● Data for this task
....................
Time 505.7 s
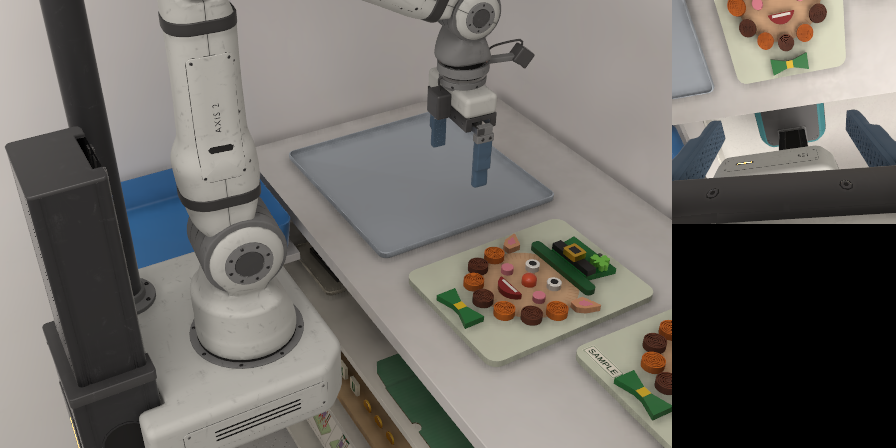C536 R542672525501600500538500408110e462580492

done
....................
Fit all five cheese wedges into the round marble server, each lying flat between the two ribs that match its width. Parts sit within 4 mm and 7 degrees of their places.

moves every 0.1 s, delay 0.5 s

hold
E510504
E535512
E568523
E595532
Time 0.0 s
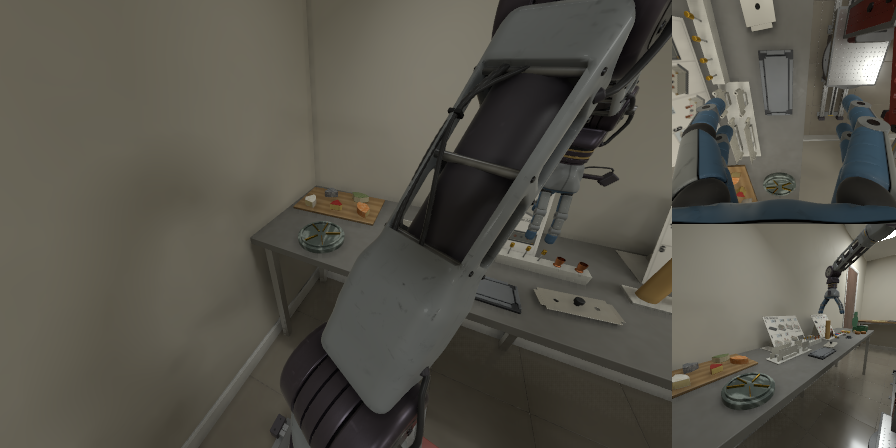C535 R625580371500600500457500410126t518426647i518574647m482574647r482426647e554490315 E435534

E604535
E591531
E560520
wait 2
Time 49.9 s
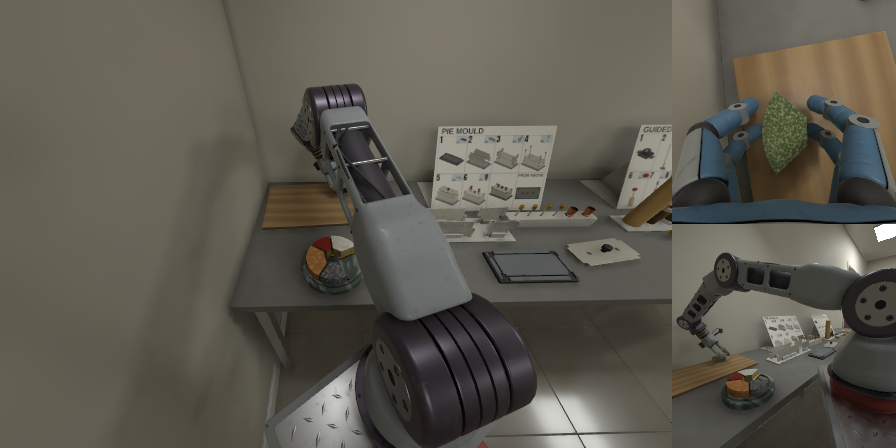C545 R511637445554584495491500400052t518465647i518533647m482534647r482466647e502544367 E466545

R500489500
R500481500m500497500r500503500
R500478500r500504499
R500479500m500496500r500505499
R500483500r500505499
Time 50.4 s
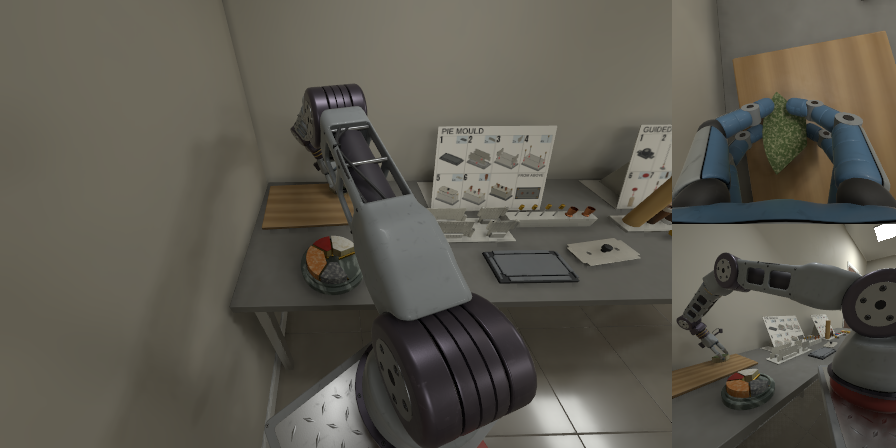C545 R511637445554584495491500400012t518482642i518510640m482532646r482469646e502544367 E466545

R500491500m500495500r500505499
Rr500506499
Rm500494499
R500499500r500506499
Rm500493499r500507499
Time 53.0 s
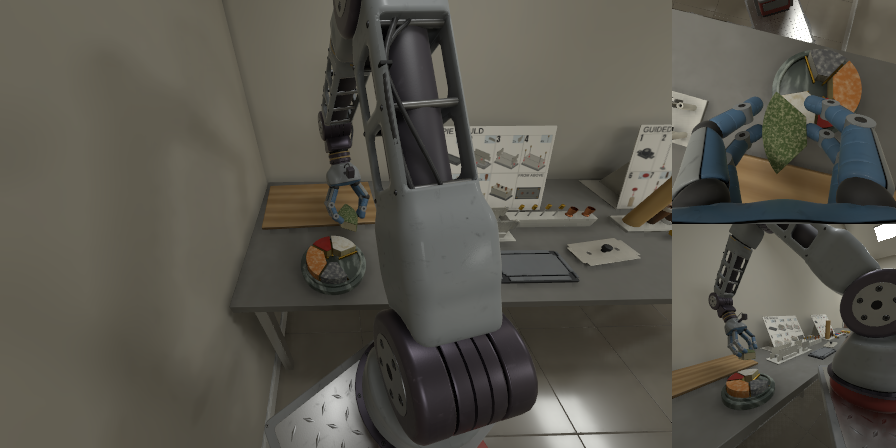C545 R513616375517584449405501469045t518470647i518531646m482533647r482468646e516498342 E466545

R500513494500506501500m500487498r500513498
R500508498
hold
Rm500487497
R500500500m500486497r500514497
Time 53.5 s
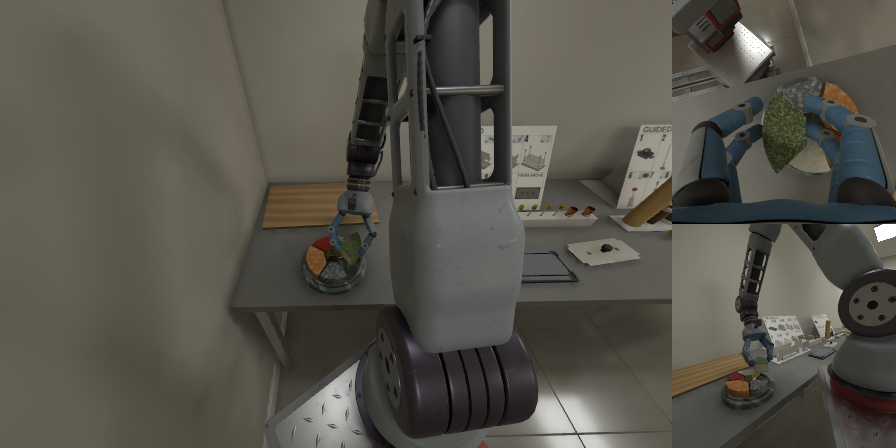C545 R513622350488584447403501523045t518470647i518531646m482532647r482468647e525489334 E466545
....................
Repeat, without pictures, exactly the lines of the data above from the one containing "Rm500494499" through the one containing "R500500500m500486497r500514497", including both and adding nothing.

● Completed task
Rm500494499
R500499500r500506499
Rm500493499r500507499
Time 53.0 s
C545 R513616375517584449405501469045t518470647i518531646m482533647r482468646e516498342 E466545

R500513494500506501500m500487498r500513498
R500508498
hold
Rm500487497
R500500500m500486497r500514497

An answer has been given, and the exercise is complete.